Inspector Queen said furiously, “Maybe you, mother, maybe you. Just tell that story of yours to a jury.”

When they had taken the old lady out, Ellery nudged Henry Witter, whose mouth was open. “You still here? Don't you know there's a lady waiting for you in the hall?”

“Claire.” Henry hauled himself out of the chair.

“Oh, and you might remember,” Ellery said severely, “—I'm thinking of your little girl, Mr. Witter—that miracles do happen.”

Henry shook himself like a dog coming out of a mud hole. “You bet, Mr. Queen,” he said. “Thanks for reminding me.”

Q.B.I.: QUEEN'S BUREAU OF INVESTIGATION

Gambling Dept.: The Lonely Bride

Certain things should come together: for example, one shoe and another or one love bird and another. So when Ellery observed on the fourth finger of his beautiful young petitioner's left hand a circlet of entwined golden roses which had not yet lost the bright dew of the jeweler's garden, he grasped at once the missing complement: a groom, probably young and almost certainly a fool or a rascal. Only folly or worse explained a newlywed husband who left such a bloom untended.

Her name was Shelley, she confessed in the Queen apartment, she was a New Yorker from Evanston, a model by profession, and the fellow having seen her laminated in four colors on a magazine cover had pursued her with such wolfish purpose that she found herself one day in the City Clerk's office being made Mrs. Jimmy Browne. For their honeymoon they had cruised the world, madly rich in love, and lesser goods, too, for young Mr. Browne seemed bottomlessly supplied with the vulgar commodity by which lovers satisfy their appetites for giving, and he was insatiable. On their return to New York three days before, he had set her up in a princely furnished suite at L'Aiglon Towers, excused himself “for a few hours on a little business matter,” kissed her passionately, and she had not seen or heard from him since. It then occurred to Mrs. James Browne, a little tardily, that she knew nothing whatsoever about her dark, tall, handsome spouse.
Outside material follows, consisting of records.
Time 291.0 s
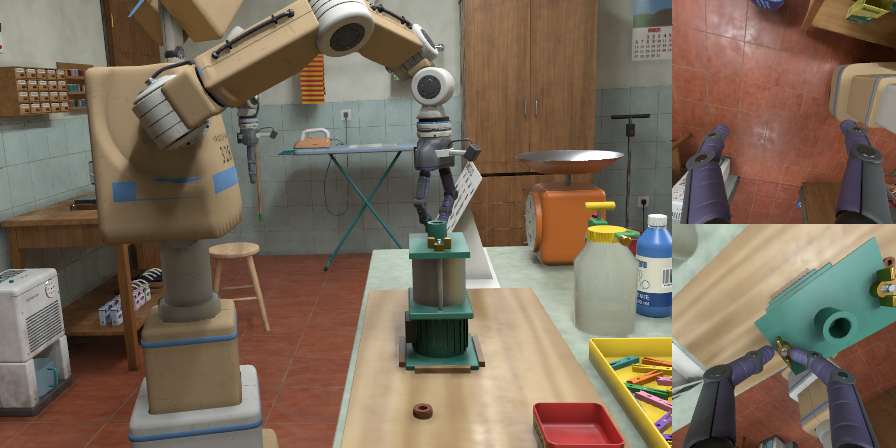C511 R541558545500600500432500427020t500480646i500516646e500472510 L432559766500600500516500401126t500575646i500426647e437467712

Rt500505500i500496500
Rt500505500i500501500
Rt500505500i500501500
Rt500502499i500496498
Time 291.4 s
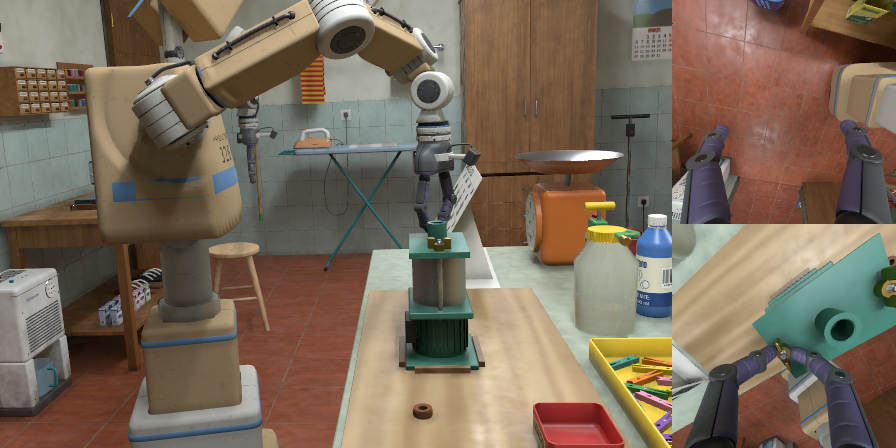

Accordingly, she had hunted through his things and found in his bureau drawer, rolled up in a pair of cashmere hose, two specimens of United States folding money bearing the rare portrait of Salmon P. Chase—apparently Mr. Browne's golden umbrellas against a rainy day. Mrs. Browne's $20,000 question was: Who, why, and where was her husband?

Ellery gloomily excused himself and went into his study to telephone one or two ruffians of his acquaintance. On his return he said sadly: “As I suspected. Mrs. Browne, your husband is a professional gambler known to the fraternity as The Boy Wonder. The two ten-thousand-dollar bills are undoubtedly his emergency poke—he shot the rest of his roll on your courtship and honeymoon—and he has been closeted since Tuesday in a hotel room off Times Square frantically trying to replenish the exchequer at the expense of a gent known as Big T. I'm afraid love has forced Jimmy to go out of his class. Big T is large-time and he played poker when Jimmy was playing tag.”
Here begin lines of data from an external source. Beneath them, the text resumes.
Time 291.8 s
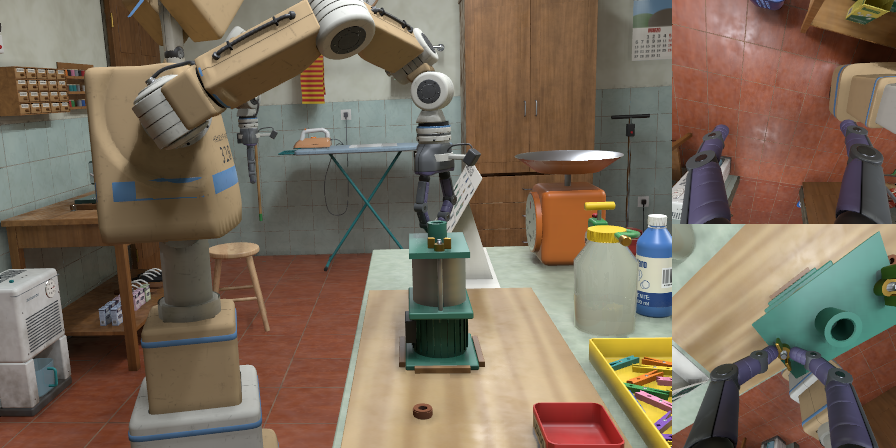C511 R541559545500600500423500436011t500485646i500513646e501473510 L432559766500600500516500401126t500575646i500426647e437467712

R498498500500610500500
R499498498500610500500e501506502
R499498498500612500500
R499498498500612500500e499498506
At this point Ellery made a mental note to find out more about Evanston; because all that Shelley said was, “Then I'd better get back. Jimmy will be needing that twenty thousand and he won't find it in his socks because I hid it in the apartment in a safer place. Thanks, Mr. Queen. I'll take care of this myself.”
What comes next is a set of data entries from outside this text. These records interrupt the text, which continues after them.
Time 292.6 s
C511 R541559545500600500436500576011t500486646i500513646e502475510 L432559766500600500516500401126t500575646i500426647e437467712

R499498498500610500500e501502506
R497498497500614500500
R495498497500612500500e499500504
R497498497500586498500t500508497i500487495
And she would have done so, Ellery felt sure, had not a coal-truck driver ruled otherwise. As Ellery handed Shelley Browne into a taxi the truck careened to avoid a pedestrian and crashed into the cab. The truck driver blubbered, the cab driver raged, and the cover girl lay in a broken heap on the taxi floor. The ambulance doctor said it was concussion and possible internal injuries; he looked grim. Ellery felt a sudden gripe of responsibility; he knew Big T. So he stooped over her and he said, distinctly, “I'll follow through, Shelley. Just tell me where you hid Jimmy's nest egg.” Shelley whispered back, “In a book,” and then her
crème de violette
eyes turned over and the ambulance took her away.

Later that day Jimmy Browne stumbled from his wife's room at Floral Hospital into Ellery's embrace.

“They won't know for hours, Queen.” He was haggard, blackly boyish. “She's still unconscious.”

“And it's 3:07,” mused Ellery. Jimmy had dropped twenty-seven Gs to Big T, he had had with him only seven Gs in cash, and Big T had politely requested the balance by 6
P
.
M
. “We'd better start looking for those two ten-thousand-dollar bills.”

“Queen, she's going to die.”

“Not necessarily, but you're a sure thing. Big T lives by the code, and you know the subparagraph on welshers. Come on.”

As they trotted down the hospital corridor Jimmy promised, “Queen, if Shelley and I pull out of this I swear I'll quit the racket for good. I won't even play Bingo. So help me, I'll get a job! Where did Shelley say she hid that dough?”

“In a book.”

“Book?” Jimmy stopped. “In
our
apartment?”

“That's what she told me.”

“Why, we just took the joint. There isn't a book in it!”

To deteriorate matters, they reached the doorway of the Browne suite at L'Aiglon Towers to find Cookie Napoli's back wedged into it. Cookie Napoli was the size and shape of a Macy's Thanksgiving Parade balloon and his affection for sweetmeats and mayhem was legend in Manhattan's sinks.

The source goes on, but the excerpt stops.